The rest of the suite (`CentralHealthAggregatorTests`, `SiteHealthCollectorTests`,
`HealthReportSenderTests` partially) was deliberately refactored to use the
injected `TimeProvider` precisely to avoid this. `CentralHealthReportLoop` and
`HealthReportSender` already accept a `TimeProvider`, but the loop's
`PeriodicTimer` is still real-time because `PeriodicTimer` does not consume
the `TimeProvider` parameter.
**Recommendation**
Either (a) accept the timing-sensitivity and bump the delay budget
generously, or (b) refactor the hosted-service loop to use a
`TimeProvider.CreateTimer`-based tick mechanism so the test can advance a
fake clock and assert deterministically how many ticks fire.
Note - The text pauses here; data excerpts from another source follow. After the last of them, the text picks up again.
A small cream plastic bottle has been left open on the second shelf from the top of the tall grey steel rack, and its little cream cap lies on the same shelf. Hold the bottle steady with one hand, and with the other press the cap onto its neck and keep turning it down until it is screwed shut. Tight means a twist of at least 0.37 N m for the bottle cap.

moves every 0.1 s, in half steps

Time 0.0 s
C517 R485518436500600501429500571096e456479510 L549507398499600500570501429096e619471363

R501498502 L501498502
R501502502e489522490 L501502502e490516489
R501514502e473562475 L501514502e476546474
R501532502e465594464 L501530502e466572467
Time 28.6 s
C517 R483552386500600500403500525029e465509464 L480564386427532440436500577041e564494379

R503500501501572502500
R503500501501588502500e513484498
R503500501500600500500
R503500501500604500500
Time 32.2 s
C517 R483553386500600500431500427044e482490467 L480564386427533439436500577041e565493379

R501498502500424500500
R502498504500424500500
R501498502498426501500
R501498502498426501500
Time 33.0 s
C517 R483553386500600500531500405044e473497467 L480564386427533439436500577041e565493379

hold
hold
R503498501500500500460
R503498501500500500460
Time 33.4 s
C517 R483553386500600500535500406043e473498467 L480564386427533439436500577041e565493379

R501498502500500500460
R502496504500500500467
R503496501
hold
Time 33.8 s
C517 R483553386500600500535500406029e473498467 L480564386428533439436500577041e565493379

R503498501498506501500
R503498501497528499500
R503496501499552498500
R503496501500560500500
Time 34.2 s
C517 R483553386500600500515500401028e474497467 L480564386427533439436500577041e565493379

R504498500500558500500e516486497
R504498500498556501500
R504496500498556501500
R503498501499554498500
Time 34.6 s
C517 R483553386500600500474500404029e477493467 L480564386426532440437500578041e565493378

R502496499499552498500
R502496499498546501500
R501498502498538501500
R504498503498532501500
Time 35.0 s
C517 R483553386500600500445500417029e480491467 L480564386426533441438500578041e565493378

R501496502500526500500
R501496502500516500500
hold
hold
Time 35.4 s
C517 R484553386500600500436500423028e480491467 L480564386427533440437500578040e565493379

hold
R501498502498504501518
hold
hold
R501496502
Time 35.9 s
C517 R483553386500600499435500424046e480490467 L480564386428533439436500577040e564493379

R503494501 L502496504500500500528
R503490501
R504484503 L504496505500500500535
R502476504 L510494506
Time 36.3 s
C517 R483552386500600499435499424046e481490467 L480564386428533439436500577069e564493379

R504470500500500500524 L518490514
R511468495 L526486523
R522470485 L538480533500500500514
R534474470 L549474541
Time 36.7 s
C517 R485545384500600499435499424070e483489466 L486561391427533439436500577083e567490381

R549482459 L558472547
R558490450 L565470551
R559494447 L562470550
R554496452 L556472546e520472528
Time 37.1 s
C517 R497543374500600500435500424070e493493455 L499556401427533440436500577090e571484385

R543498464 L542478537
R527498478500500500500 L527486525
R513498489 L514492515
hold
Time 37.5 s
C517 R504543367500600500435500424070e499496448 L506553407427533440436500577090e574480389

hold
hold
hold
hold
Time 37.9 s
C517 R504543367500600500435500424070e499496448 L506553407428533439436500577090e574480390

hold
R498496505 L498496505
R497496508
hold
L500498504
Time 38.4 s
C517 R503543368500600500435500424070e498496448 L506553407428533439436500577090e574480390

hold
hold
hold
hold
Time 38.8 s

Option (b) is
the better long-term fix and matches the pattern used elsewhere in the
module's tests.
### HealthMonitoring-023 — `StoreAndForwardBufferDepths_IsEmptyPlaceholder` test name is stale; it now covers the default-state contract, not a placeholder
| | |
|--|--|
| Severity | Low |
| Category | Documentation & comments |
| Status | Open |
| Location | `tests/ScadaLink.HealthMonitoring.Tests/SiteHealthCollectorTests.cs:117-122` |
**Description**
The test `StoreAndForwardBufferDepths_IsEmptyPlaceholder` was originally named
to codify the HealthMonitoring-001 bug ("`SetStoreAndForwardDepths` has no
callers, so `StoreAndForwardBufferDepths` is always empty"). HealthMonitoring-001
is `Resolved``HealthReportSender` now populates per-category depths from
the S&F engine, and the same test class has `SetStoreAndForwardDepths_ReflectedInReport`
covering the populated path. The "placeholder" test still passes because it
constructs a fresh collector and never calls the setter, so its assertion
(`Assert.Empty(report.StoreAndForwardBufferDepths)`) is now testing the
**default empty state of an un-configured collector**. The HealthMonitoring-001
resolution note explicitly chose to keep it as "the collector-level
default-state test", but the test method name and the implied semantics no
longer match.
A maintainer reading the test name today will misread it as documentation that
the metric is unimplemented (which it isn't), and may waste time investigating
a non-bug.
**Recommendation**
Rename to `StoreAndForwardBufferDepths_DefaultsToEmpty_WhenSetterNotCalled`
(or similar) and update the test body's intent — purely a documentation /
maintainability fix; no behaviour change.